An important part of statistics is its use to be able to quantify the significance of phenomena compared with what we might expect based on theory or chance. For example, say that we flip a coin 100 times, and we get 60 heads. Is this sufficient grounds to claim that the coin is probably biased? Or, say that we give a certain drug, drug A to 100 patients and 38 of them get better. We then give another drug, drug B, to 100 different patients and 45 of them get better. Is there enough evidence to reasonably state that drug B is superior to drug A?

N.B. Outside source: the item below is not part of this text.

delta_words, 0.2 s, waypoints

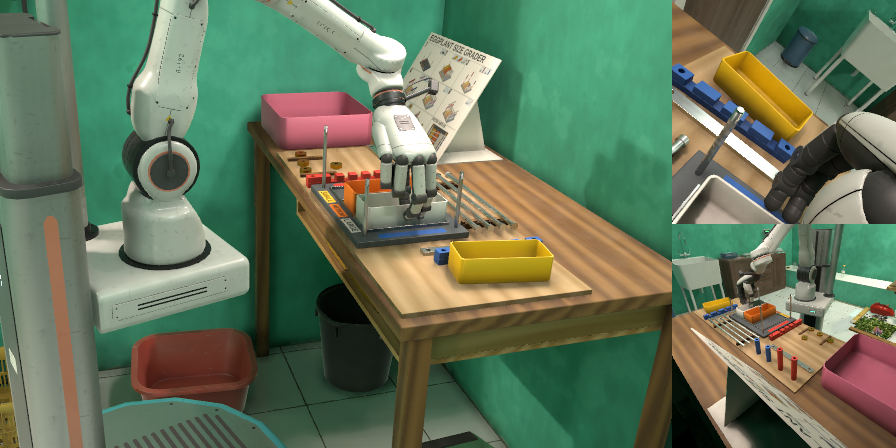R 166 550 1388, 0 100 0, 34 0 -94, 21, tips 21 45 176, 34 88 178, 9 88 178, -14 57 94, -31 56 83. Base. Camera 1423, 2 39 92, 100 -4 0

This is where hypothesis testing comes in. The method of testing
hypotheses that is used most frequently today was put forth by Jerzy Neyman
and Egon Pearson in the 1930s. There are two competing hypotheses under the
Neyman-Pearson theory. There is a null hypothesis (denoted H_{0}),
and an alternative hypothesis (denoted H_{1}). Informally speaking,
H_{0} asserts that nothing unusual is going on that couldn't be
explained by chance or other known factors, and H_{1} asserts that
something different is taking place. So, if we were to test a coin to see
whether it is biased towards heads or not, we might formulate the following hypotheses:

- H
_{0}: The coin is not biased towards heads - H
_{1}: The coin is biased towards heads

Alternately, depending on the aim of the experiment, we could construct different hypotheses, as long as they were mutually exclusive.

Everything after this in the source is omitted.